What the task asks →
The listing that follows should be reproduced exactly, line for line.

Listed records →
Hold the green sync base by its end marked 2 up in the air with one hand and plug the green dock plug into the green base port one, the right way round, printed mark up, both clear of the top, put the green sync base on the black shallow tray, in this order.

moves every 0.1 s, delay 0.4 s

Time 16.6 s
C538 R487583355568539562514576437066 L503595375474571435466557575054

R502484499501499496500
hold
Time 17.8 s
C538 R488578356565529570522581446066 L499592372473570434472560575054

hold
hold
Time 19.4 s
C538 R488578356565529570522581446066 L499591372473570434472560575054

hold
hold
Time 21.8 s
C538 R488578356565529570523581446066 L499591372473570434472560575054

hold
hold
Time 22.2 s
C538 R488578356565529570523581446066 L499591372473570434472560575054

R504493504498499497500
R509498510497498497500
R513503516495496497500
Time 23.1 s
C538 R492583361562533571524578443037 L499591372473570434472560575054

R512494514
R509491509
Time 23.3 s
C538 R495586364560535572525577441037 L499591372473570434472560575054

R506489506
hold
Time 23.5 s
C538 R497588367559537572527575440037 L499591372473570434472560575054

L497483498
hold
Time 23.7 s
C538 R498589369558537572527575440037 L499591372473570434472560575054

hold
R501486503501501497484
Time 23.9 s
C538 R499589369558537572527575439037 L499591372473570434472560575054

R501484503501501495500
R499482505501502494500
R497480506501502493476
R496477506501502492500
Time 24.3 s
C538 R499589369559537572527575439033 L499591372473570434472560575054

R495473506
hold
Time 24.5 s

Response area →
Hold the green sync base by its end marked 2 up in the air with one hand and plug the green dock plug into the green base port one, the right way round, printed mark up, both clear of the top, put the green sync base on the black shallow tray, in this order.

moves every 0.1 s, delay 0.4 s

Time 16.6 s
C538 R487583355568539562514576437066 L503595375474571435466557575054

R502484499501499496500
hold
Time 17.8 s
C538 R488578356565529570522581446066 L499592372473570434472560575054

hold
hold
Time 19.4 s
C538 R488578356565529570522581446066 L499591372473570434472560575054

hold
hold
Time 21.8 s
C538 R488578356565529570523581446066 L499591372473570434472560575054

hold
hold
Time 22.2 s
C538 R488578356565529570523581446066 L499591372473570434472560575054

R504493504498499497500
R509498510497498497500
R513503516495496497500
Time 23.1 s
C538 R492583361562533571524578443037 L499591372473570434472560575054

R512494514
R509491509
Time 23.3 s
C538 R495586364560535572525577441037 L499591372473570434472560575054

R506489506
hold
Time 23.5 s
C538 R497588367559537572527575440037 L499591372473570434472560575054

L497483498
hold
Time 23.7 s
C538 R498589369558537572527575440037 L499591372473570434472560575054

hold
R501486503501501497484
Time 23.9 s
C538 R499589369558537572527575439037 L499591372473570434472560575054

R501484503501501495500
R499482505501502494500
R497480506501502493476
R496477506501502492500
Time 24.3 s
C538 R499589369559537572527575439033 L499591372473570434472560575054

R495473506
hold
Time 24.5 s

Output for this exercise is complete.